My husband and I have been married for almost 15 years and together for twenty. We have a 10yo together. It’s always been up and down but declined significantly after the birth of our child. He is often very moody and withdrawn and has angry outbursts with name calling and belittling. Only recently have I come to recognise this as verbal abuse — I just brushed it off and put it down to his temper. He considers himself very superior and is impossible to reason with at any level. Any attempt to discuss emotions or situations is either met with complete dismissal or derision.
Recently we had a major disagreement and I refused to give in. I went outside our flat to get something from the corridor and he slammed the door behind me and locked me out for 90 minutes. I had bare feet and no phone so couldn’t go anywhere. A few days later when emotions were calmer I told him this was completely unacceptable and he had no right. He responded that I deserved it.

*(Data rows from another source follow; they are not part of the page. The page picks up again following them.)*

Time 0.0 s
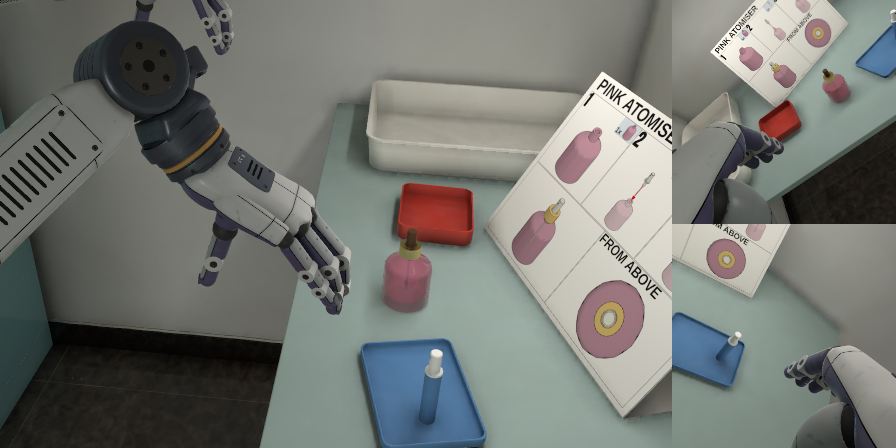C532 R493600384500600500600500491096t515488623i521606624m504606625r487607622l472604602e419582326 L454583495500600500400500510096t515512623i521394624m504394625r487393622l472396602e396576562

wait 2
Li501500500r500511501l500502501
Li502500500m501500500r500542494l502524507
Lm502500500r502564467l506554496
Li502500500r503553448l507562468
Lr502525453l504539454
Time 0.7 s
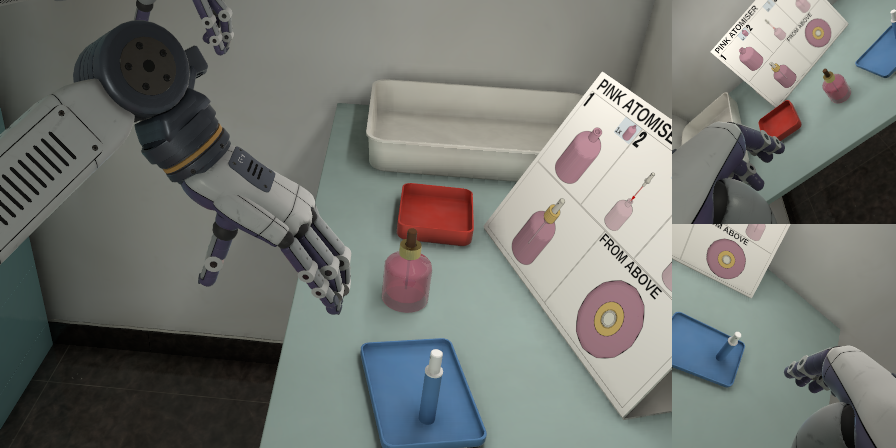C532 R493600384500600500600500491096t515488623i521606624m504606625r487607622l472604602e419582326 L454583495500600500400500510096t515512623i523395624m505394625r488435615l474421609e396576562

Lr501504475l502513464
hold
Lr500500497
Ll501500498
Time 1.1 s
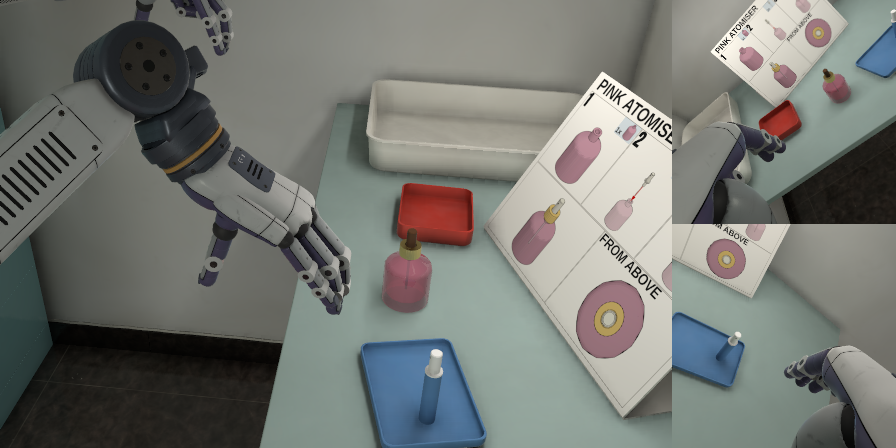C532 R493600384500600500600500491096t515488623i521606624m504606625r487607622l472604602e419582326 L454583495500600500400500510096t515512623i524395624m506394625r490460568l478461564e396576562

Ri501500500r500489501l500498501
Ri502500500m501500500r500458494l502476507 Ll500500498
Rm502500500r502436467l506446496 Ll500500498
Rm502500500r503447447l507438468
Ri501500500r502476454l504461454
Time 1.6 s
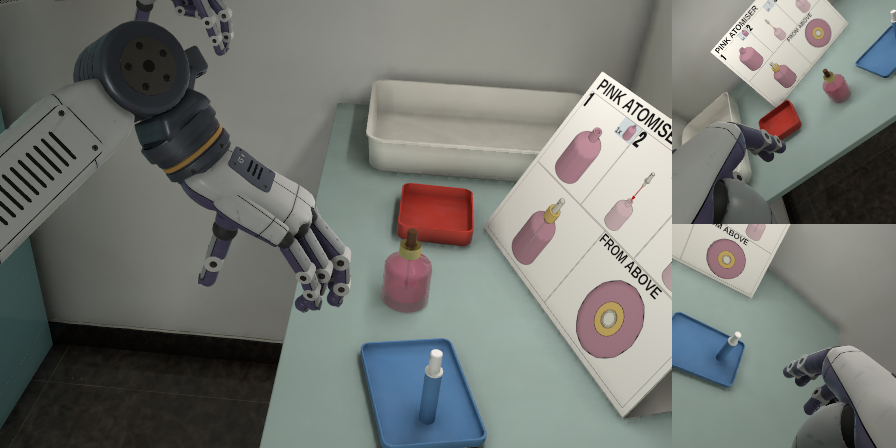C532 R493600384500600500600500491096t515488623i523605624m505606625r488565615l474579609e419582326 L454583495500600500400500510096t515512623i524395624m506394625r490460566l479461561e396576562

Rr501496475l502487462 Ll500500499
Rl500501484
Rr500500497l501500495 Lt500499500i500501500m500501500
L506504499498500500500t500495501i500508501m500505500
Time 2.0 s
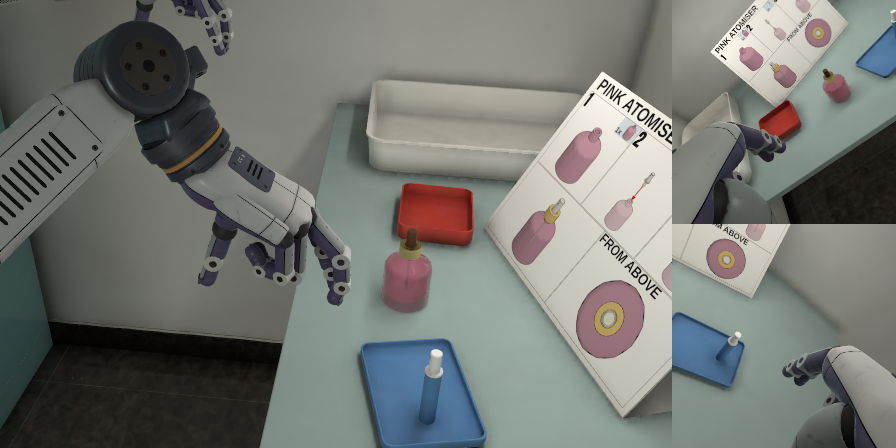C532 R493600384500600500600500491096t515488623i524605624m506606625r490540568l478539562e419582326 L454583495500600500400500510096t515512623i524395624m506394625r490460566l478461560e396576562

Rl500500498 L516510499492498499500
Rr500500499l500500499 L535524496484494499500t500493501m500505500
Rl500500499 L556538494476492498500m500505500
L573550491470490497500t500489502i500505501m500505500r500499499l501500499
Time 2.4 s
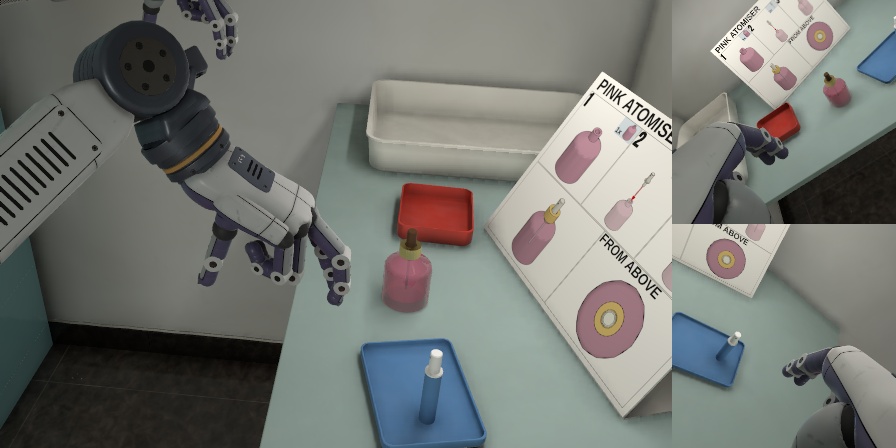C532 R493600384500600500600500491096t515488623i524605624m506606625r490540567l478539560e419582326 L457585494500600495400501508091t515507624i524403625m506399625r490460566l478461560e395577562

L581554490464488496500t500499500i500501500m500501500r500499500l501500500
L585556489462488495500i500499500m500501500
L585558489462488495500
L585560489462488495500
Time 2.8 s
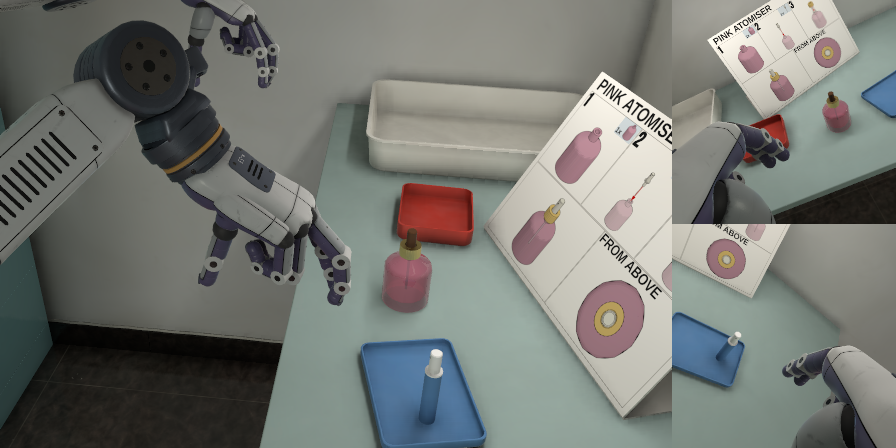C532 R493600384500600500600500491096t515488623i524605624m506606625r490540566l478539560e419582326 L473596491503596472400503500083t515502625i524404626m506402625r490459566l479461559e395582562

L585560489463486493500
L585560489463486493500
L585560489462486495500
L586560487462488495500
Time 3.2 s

Finally, after years, my eyes were truly opened to his behaviour. I really get now that he has no love or respect for me. There is no going back.
However.
I work in the arts as a freelancer (I work every day from home, but income is extremely low and unreliable). I am completely reliant on him financially. He is a very high earner and we live in an affluent area — child goes to private school, etc. There is no way I could even hope to find a job with my qualifications that would enable my child and me to continue to live in this area etc. I also do NOT want him to have our child 50/50 as I hate how he speaks and disciplines. Divorce would be a massive upheaval and I wonder if it would do more harm to my child than good. I can live anywhere, working wherever to earn a living— I’m just worried about my child. I do have an appointment with a divorce lawyer to discuss my options but also worried about the emotional toll.
So — has anyone stayed and felt it was the right thing to do? That the price of leaving was just too high? I get only I can make this decision, but really need others’ perspectives. Thank you.